Counting Unicode string length without combining marks

Consider the following Ruby code analyzing a three-byte UTF-8 string:

#encoding: utf-8
s = "\x65\xCC\x81"
p [s.bytesize, s.length, s, s.encoding.name]
#=> [3, 2, "é", "UTF-8"]

As described on this page of mine the above really is a two-character string: Latin lowercase e followed by Combining Acute Accent.
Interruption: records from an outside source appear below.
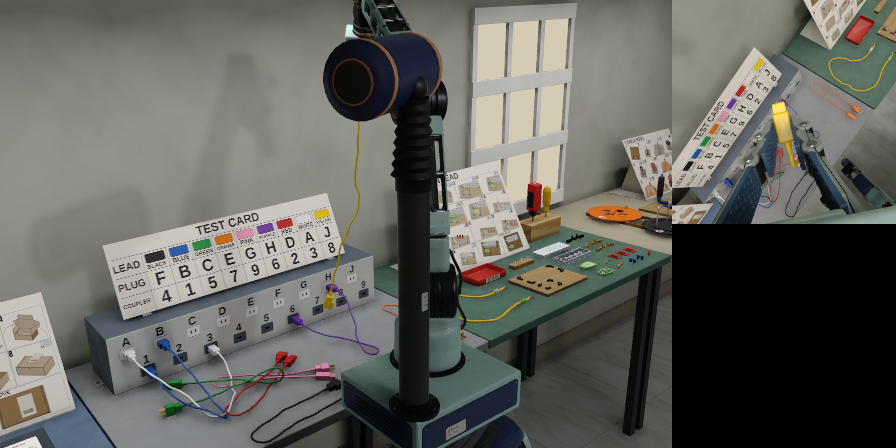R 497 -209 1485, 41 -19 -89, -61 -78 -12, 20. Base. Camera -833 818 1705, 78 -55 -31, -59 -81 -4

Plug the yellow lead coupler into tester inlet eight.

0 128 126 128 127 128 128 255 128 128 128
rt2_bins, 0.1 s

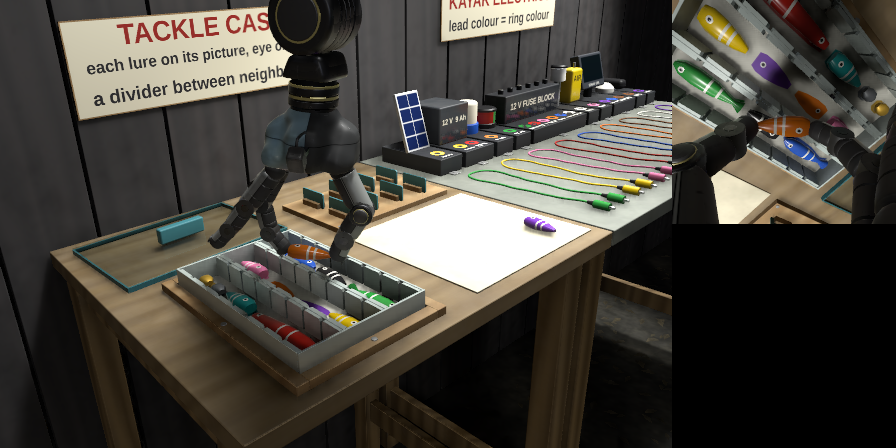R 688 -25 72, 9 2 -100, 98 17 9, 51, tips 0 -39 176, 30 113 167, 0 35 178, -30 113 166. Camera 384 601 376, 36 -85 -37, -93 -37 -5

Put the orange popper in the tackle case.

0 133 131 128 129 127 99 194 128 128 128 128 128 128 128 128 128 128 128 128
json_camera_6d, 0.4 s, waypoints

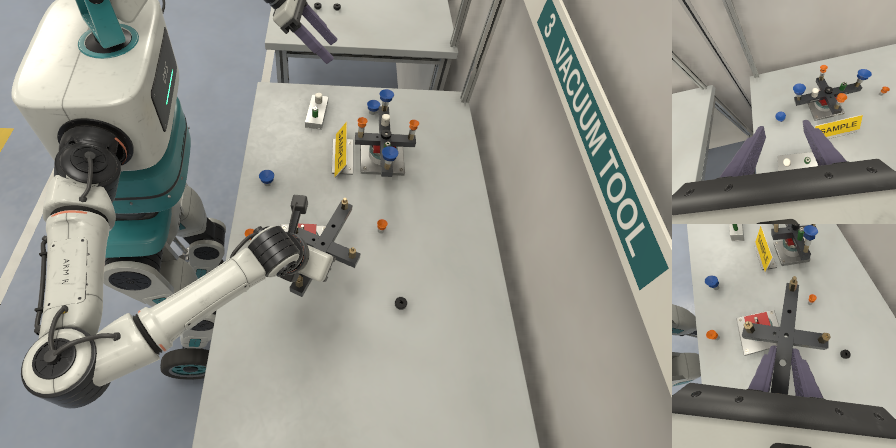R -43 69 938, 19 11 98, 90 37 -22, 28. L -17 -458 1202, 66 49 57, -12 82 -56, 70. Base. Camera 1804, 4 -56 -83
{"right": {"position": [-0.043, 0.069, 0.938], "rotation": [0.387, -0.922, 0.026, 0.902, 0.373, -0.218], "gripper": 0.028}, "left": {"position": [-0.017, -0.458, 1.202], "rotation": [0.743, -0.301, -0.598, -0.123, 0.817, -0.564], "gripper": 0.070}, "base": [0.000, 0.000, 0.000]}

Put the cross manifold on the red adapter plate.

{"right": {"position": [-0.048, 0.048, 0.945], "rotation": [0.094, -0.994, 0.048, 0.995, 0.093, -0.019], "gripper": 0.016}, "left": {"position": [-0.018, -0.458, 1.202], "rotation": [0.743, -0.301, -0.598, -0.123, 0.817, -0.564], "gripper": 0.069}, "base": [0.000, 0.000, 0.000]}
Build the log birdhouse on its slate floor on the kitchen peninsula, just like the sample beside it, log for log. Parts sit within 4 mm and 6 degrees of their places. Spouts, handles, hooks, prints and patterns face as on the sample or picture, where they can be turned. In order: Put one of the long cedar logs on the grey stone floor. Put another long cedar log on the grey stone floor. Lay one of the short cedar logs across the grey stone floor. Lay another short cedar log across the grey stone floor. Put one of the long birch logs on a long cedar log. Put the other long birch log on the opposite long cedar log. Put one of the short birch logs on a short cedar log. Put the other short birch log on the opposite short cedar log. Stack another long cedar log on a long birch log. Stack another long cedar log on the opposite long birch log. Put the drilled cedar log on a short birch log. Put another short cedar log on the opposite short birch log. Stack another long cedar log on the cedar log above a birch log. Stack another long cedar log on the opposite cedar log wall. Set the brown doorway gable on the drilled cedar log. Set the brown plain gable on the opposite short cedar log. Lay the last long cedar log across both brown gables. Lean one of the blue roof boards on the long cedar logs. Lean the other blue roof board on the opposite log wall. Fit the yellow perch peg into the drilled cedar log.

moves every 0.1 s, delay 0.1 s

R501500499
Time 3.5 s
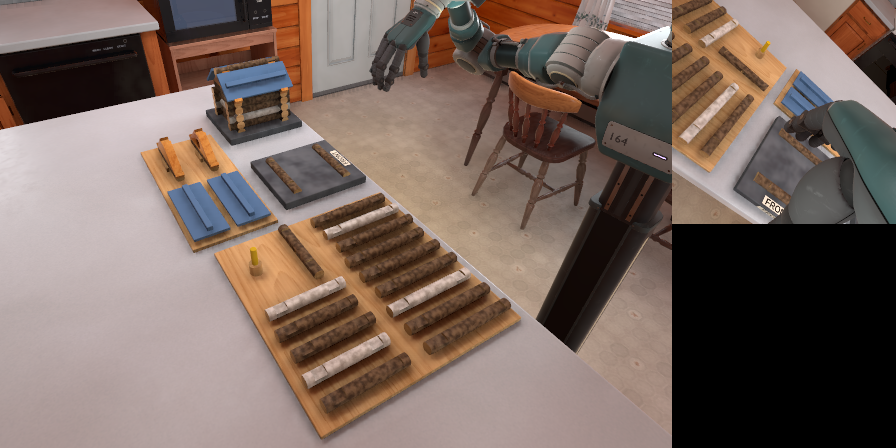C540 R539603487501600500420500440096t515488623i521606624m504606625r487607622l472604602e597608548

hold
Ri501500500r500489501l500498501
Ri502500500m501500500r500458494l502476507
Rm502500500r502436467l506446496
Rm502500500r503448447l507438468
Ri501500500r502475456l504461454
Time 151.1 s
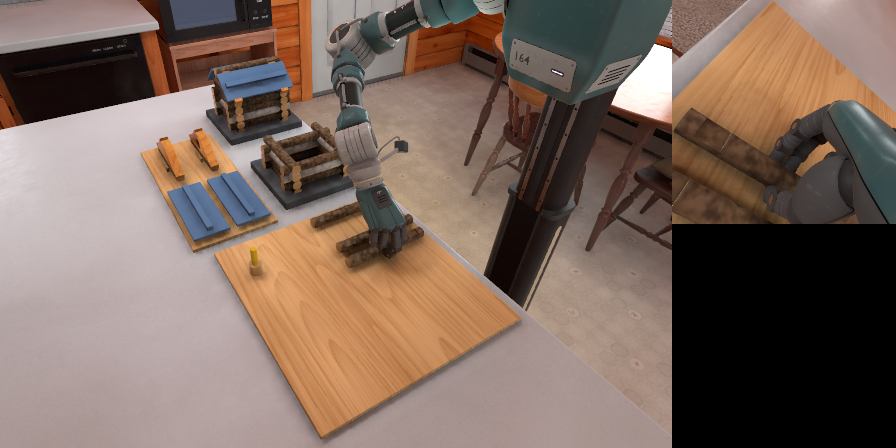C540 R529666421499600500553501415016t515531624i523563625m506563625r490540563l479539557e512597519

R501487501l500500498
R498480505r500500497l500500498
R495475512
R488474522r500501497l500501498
However, it looks like one character, and this matters when laying out fixed-width displays.

For example, look at the two entries for "moiré.svg" on this directory listing and notice how one of them has messed up the column alignment.
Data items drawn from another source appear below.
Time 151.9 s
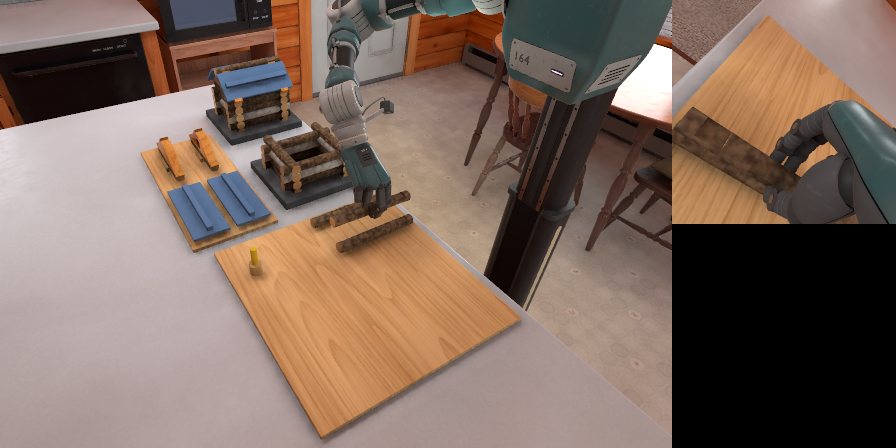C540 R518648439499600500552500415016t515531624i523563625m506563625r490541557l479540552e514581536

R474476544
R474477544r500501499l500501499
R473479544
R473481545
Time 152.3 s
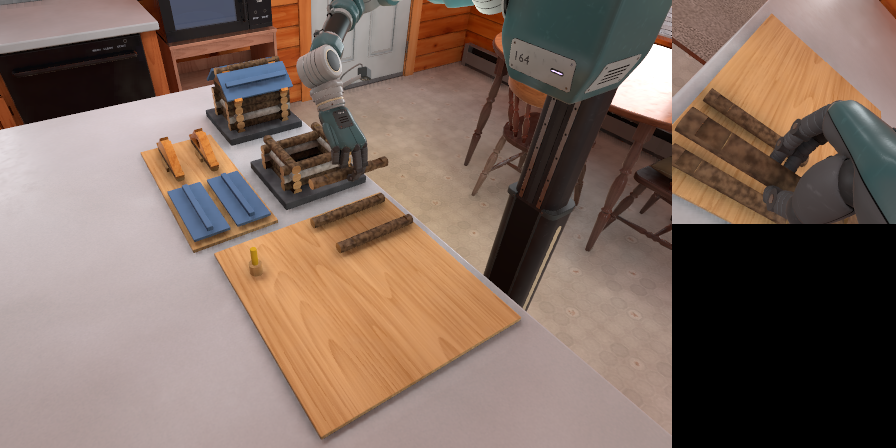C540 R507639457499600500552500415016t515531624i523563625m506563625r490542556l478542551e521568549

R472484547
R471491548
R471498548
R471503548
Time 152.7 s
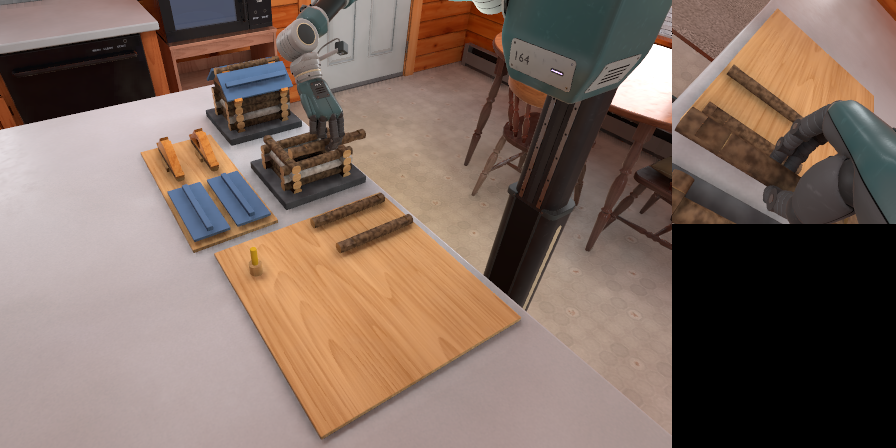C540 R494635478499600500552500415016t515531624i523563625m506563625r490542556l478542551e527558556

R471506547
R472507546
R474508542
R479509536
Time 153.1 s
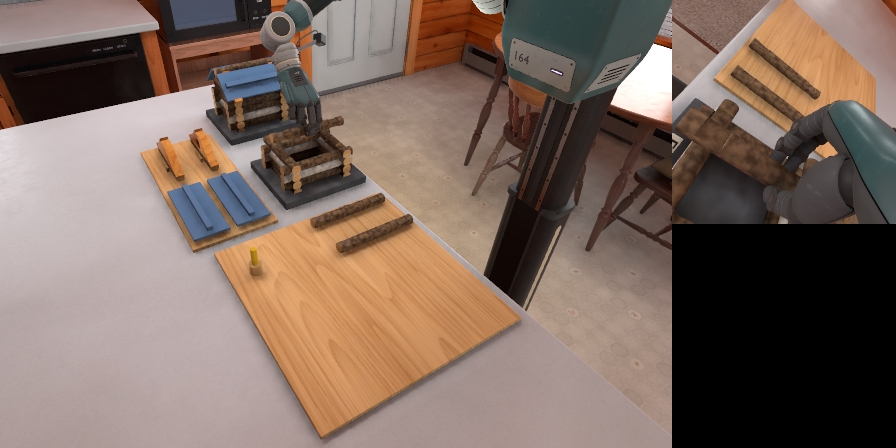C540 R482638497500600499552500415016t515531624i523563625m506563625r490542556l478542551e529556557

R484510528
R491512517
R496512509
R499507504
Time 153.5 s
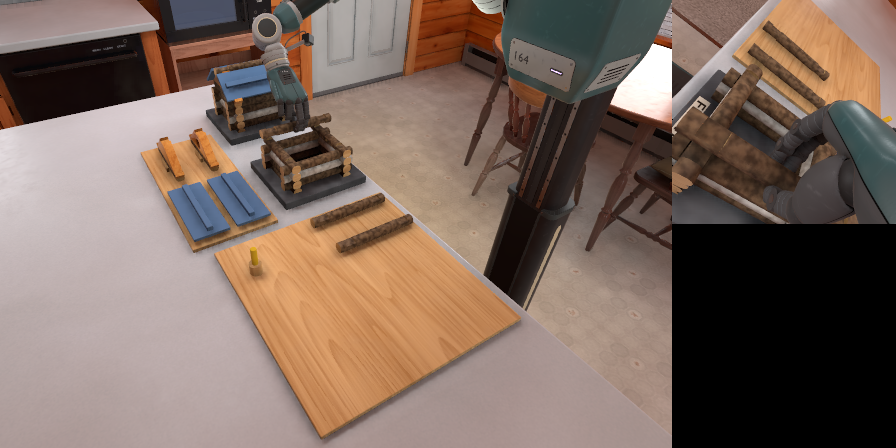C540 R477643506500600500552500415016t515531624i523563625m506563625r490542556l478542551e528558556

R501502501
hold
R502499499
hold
How can I calculate the 'monospace visual length' of a string in Ruby, which does not include any zero-width combining characters? (One valid technique might be a way to transform a Unicode string into its canonical representation, turning the above into "\xC3\xA9" which also looks like é but has a length of 1.)

ruby
unicode

2012-04-05 01:41
by Phrogz

Which version of Ruby do you have? I tried your example and got [3, 3, "é"] - Ilia Frenkel 2012-04-05 01:46

@IliaFrenkel The above refers to Ruby 1.9 with an encoding of UTF-8 for strings. I've edited the code to show the magic comment that would be required for a standalone script on any system where UTF-8 is not the default - Phrogz 2012-04-05 01:47

The unicode_utils gem may help:

http://unicode-utils.rubyforge.org/UnicodeUtils.html

There is a char_display_width method:

require "unicode_utils/char_display_width"
UnicodeUtils.char_display_width("別")  # => 2
UnicodeUtils.char_display_width(0x308) # => 0
UnicodeUtils.char_display_width("a")   # => 1

There is a string display_width method:

require "unicode_utils/display_width"
UnicodeUtils.display_width("別れ") => 4
UnicodeUtils.display_width("12") => 2
UnicodeUtils.display_width("a\u{308}") => 1

Also look at each_grapheme.

(Thanks Michael Anderson for pointing out the additional methods)

2012-04-05 02:05
by joelparkerhenderson

Just found this myself.. But I think counting using the each_grapheme method may be more appropriate. http://unicode-utils.rubyforge.org/UnicodeUtils.html#method-c-each_graphem - Michael Anderson 2012-04-05 02:14

Or better yet. There is a display_width that accepts a string rather than a character - Michael Anderson 2012-04-05 02:16

You could use a regex to get at the Unicode properties:

s = "\x65\xCC\x81"
count = s.each_char.inject(0) do |c, char|
  c += 1 unless char=~/\p{Mn}/
  c
end

puts count #=> 1

This works in this case, but you'd have to work out which properties to exclude in a more robust solution.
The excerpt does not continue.